Understanding how “without prejudice” works is especially important if you’re considering or already involved in an employment tribunal.
In these cases, the tribunal may decide to admit the evidence despite the label.
Key takeaway: Without prejudice communications allow room for settlement talks, but they don’t stop your tribunal case from moving forward. You should always assess whether the offer or discussion is fair before making a decision.
Seeing how “without prejudice” works in real life can make it easier to understand. Here are some typical scenarios:
You raise a grievance about unfair treatment. A week later, HR sends you a letter headed “Without Prejudice”, offering you a financial settlement in exchange for leaving the company and agreeing not to pursue a tribunal claim.
During a redundancy process, your employer invites you to a “without prejudice meeting.” In this meeting, they explore whether you’d consider a settlement package rather than continuing through formal redundancy procedures.
You’ve resigned but are pursuing a constructive dismissal claim. Your employer offers, on a without prejudice basis, to provide you with agreed financial terms and an agreed reference if you withdraw your claim.
A manager makes offensive remarks in a meeting but later claims the conversation was “without prejudice.” Because the content wasn’t part of genuine settlement discussions, the label doesn’t apply — and the remarks could still be used as evidence.
Key takeaway: The “without prejudice” label can be a useful tool for confidential negotiations, but it doesn’t protect improper conduct or conversations that aren’t really about settlement.
Getting a letter or being invited to a “without prejudice” meeting can feel intimidating, especially if you’ve never dealt with one before. Here are some practical steps:
Receiving a “without prejudice” communication doesn’t mean you’ve done anything wrong. It usually means your employer wants to explore settlement rather than letting the dispute drag on.
Just because you’ve been sent a letter or had a conversation doesn’t mean you have to accept any offer. You remain free to continue with your grievance or tribunal claim if the proposal isn’t fair. Also, if you want to you can respond with a counter-offer rather than a straight rejection.
Don’t feel pressured to make a decision on the spot, even if your employer says the offer is “time limited.” You’re entitled to space to think things over.
A settlement agreement usually includes waiving your right to bring a tribunal claim, or withdrawing your claim if you have already made it. It’s important to understand the implications before signing anything.
Key takeaway: A “without prejudice” letter or meeting is part of negotiation, not a final decision. Stay calm, seek advice, and don’t agree to anything you’re uncomfortable with.
Bottom line:
“Without prejudice” can be a helpful tool for confidential settlement talks, but you should always make sure you understand your rights before accepting or rejecting an offer.
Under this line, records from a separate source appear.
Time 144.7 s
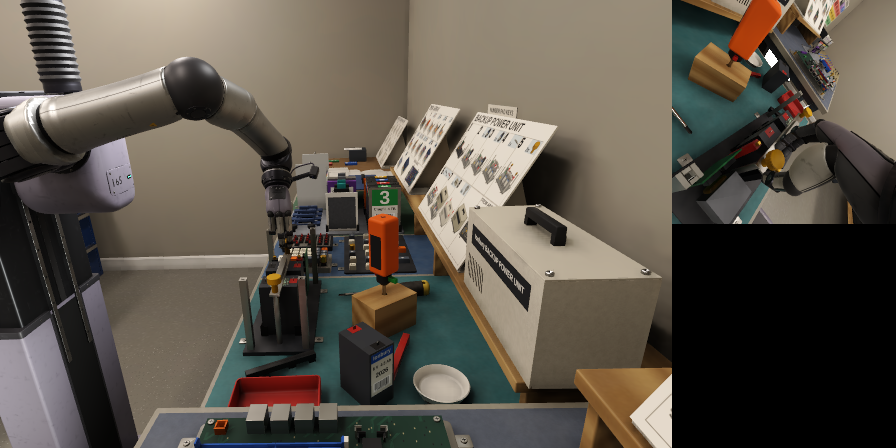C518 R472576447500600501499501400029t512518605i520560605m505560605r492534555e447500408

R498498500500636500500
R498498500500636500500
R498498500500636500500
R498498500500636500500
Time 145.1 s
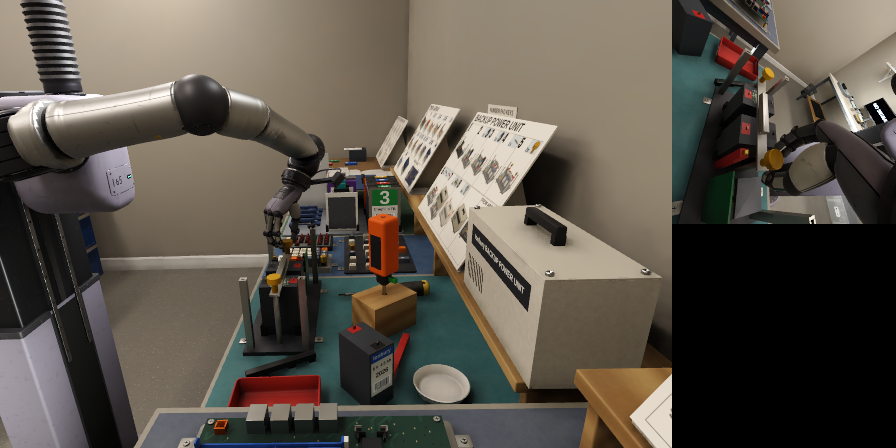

The phrase “without prejudice” is an important part of UK employment law, designed to encourage open settlement talks in workplace disputes. While it can protect both employers and employees during negotiations, it’s not absolute — the context matters, and tribunals can still admit evidence if the rule is misused.
If you’ve received a “without prejudice” letter or been invited to such a meeting, the most important thing is to understand your rights before making any decisions. Settlement discussions can be an opportunity, but they can also be used unfairly if you don’t have the right guidance.